Introducing the Irish: Louis John Mooney, Brendan Kelly & Conor Buckley

Three Irish university students planning careers in politics, law and engineering have won the 42nd annual Irish Times Debate Final held Friday, Feb. 22 on the campus of NUI Maynooth. The three winners won a two-week tour of the United States sponsored jointly by The Irish Times and the National Parliamentary Debate Association. The tour will include a stop at the NPDA national championship, where the three winners will meet America’s best debaters in an exhibition on Friday, March 22 in Denver.

“I’m overwhelmed with joy,’’ said Louis John Mooney, speaking for all three. “It’s vindication for a lot of hard work.”

The Irish Times competition is a yearlong event, with preliminary rounds held in locations across Ireland. Four two-person teams, plus the four individuals advance to the championship debate. The best of the four teams and the single best individual in the Final win the Irish Times crown and the trip to America. The topic for the final round was “This house regrets the American response to September 11.”

The winning team is comprised of two students from Trinity College in Dublin who have been debating (although not always together) for six years. Brendan Kelly, 22, is a fourth-year law student from Drogheda (30 miles north of Dublin), who reached the semi-finals of the Irish Times competition in 2001. His partner Louis (pronounced Louie) John Mooney, 22, is also a fourth-year law student at Trinity who reached the semi-finals in 1999. Kelly and Mooney are also finalists in another major Irish debate championship, providing them a chance to sweep two of Ireland’s premiere debate awards in the same year. However, they will face stiff competition from TCD classmates Jim McElroy and Manus De Barra, who finished a close second in this year’s Times event – and who would love nothing more than to snag one of the two Irish debating titles.

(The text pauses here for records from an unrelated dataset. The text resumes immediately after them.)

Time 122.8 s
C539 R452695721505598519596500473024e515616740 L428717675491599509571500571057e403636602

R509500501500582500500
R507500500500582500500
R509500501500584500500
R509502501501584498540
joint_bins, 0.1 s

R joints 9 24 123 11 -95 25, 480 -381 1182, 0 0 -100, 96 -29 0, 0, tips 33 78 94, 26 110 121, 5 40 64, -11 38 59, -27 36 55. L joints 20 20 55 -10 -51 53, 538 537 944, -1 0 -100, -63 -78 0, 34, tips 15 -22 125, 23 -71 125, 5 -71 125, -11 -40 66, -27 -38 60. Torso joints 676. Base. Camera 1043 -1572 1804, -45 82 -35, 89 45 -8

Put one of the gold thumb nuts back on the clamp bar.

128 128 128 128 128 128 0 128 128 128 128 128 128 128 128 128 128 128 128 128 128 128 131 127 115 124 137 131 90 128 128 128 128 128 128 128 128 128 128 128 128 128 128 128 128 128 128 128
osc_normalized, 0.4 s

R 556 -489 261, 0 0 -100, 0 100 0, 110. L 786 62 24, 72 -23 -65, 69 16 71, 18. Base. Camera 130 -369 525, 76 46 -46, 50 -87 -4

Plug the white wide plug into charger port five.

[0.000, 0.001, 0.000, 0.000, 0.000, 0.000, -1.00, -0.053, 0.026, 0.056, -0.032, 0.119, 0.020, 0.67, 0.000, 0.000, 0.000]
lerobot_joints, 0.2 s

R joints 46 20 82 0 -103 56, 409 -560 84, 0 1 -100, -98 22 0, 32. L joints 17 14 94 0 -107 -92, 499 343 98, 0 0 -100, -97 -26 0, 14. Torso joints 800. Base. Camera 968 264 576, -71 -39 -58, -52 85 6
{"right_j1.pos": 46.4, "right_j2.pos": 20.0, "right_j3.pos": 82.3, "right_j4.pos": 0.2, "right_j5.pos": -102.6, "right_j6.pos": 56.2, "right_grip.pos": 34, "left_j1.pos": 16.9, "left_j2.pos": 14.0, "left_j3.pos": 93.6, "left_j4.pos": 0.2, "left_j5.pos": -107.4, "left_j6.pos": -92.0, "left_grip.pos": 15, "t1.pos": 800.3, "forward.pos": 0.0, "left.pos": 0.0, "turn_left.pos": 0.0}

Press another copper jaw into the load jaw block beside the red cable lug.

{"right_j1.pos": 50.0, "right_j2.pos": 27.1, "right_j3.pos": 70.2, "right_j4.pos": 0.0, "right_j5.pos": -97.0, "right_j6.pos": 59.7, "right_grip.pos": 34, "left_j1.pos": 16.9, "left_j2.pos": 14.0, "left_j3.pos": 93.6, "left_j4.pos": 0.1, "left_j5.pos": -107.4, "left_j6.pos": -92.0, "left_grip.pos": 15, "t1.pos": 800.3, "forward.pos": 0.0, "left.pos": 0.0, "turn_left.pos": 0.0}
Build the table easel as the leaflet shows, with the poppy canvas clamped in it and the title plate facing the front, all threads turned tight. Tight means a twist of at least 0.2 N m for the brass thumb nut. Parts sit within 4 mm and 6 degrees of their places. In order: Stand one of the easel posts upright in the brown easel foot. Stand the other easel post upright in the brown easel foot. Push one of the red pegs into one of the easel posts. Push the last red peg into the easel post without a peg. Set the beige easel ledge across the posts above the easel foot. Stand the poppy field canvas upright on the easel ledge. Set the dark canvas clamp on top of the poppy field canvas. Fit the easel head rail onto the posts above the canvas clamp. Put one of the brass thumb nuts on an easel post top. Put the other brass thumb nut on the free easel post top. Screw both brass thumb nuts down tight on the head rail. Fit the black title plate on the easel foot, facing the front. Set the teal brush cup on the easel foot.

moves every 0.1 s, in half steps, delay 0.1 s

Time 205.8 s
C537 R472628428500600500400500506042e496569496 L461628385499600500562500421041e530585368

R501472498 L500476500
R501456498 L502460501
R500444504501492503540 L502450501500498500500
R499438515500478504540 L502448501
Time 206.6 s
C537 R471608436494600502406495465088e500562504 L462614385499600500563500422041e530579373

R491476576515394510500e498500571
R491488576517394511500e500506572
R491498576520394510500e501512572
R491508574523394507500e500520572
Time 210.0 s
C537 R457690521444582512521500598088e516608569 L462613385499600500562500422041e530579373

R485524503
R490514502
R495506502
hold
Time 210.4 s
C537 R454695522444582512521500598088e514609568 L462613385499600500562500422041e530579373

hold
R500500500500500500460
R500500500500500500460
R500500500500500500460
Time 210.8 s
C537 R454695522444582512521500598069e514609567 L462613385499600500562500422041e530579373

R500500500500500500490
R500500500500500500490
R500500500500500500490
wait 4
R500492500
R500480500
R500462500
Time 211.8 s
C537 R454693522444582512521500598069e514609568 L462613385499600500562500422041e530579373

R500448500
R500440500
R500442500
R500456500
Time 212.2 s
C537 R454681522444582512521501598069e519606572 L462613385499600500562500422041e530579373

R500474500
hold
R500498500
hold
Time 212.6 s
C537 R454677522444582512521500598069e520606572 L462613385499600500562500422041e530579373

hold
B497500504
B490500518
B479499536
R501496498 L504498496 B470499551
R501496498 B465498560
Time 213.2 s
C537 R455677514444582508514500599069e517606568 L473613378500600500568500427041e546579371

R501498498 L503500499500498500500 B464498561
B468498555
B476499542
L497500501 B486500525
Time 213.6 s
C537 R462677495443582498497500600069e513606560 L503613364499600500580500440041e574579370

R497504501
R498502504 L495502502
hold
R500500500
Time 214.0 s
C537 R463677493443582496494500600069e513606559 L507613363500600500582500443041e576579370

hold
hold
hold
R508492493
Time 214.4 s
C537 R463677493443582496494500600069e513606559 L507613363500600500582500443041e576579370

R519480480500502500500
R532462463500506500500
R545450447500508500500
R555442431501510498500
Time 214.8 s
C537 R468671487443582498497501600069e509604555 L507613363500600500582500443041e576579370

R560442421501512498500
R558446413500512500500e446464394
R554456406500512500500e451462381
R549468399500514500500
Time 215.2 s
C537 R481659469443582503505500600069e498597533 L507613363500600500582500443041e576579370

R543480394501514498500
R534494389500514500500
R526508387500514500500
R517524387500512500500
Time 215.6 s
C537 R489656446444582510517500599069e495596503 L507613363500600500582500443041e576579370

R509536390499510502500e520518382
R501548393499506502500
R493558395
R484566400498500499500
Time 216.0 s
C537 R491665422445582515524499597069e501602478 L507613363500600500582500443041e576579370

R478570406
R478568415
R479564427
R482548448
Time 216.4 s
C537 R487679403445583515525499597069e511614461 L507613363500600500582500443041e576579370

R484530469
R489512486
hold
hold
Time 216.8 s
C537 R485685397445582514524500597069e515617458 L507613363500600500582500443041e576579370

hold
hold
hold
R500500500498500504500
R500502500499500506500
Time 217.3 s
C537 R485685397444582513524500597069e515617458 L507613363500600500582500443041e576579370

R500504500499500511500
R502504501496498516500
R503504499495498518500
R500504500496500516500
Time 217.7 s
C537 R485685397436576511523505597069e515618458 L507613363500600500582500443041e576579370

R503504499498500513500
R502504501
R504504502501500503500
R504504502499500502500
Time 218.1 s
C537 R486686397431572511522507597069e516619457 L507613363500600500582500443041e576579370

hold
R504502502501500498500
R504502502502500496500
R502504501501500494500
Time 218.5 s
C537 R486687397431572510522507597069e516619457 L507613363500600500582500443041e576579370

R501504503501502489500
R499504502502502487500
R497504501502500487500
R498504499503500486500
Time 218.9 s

Conor Buckley: The winning individual, Conor Buckley, 20, is a third-year electrical engineering student from University College in Cork. Raised on a farm in Rylane, in the county of Cork, Buckley took up debating because “I am an argumentative person.’’

Buckley admits he hasn’t fully absorbed the victory yet.

“I’m delighted, sure, but it’s tinged with a little guilt because their was another speaker that was so excellent,” said Buckley, referring to Ian Kehoe, the runner up in this year’s individual competition.

Buckley, who lives in the academic world of the sciences, enjoys needling future lawyers.

“I’m not like all those damn lawyers who take easy courses in college,’’ he grinned. ‘’I take real courses whose labs are harder than their whole courses!”


All three winners were ecstatic with their wins on Friday.


Brendan Kelly:“I’m extremely surprised and delighted,” said Kelly. “It will be my first trip to America.”

Kelly admits that his future career has a conservative agenda.

“I’m not one to save the whales,” he laughed. “I’m more likely to help someone sell them to the highest bidder.’’ Kelly, a self-described “political animal,” has already run for a local council position, and hopes to pursue political office as part of his law career.


Louis John Mooney: Mooney, a future attorney, says he’s been reading every newspaper he could find in preparation for the debates, and also has scoured Web sites for material.


Both Buckley and Mooney have had the opportunity to see parts of the United States before, but it will be Kelly’s first trip.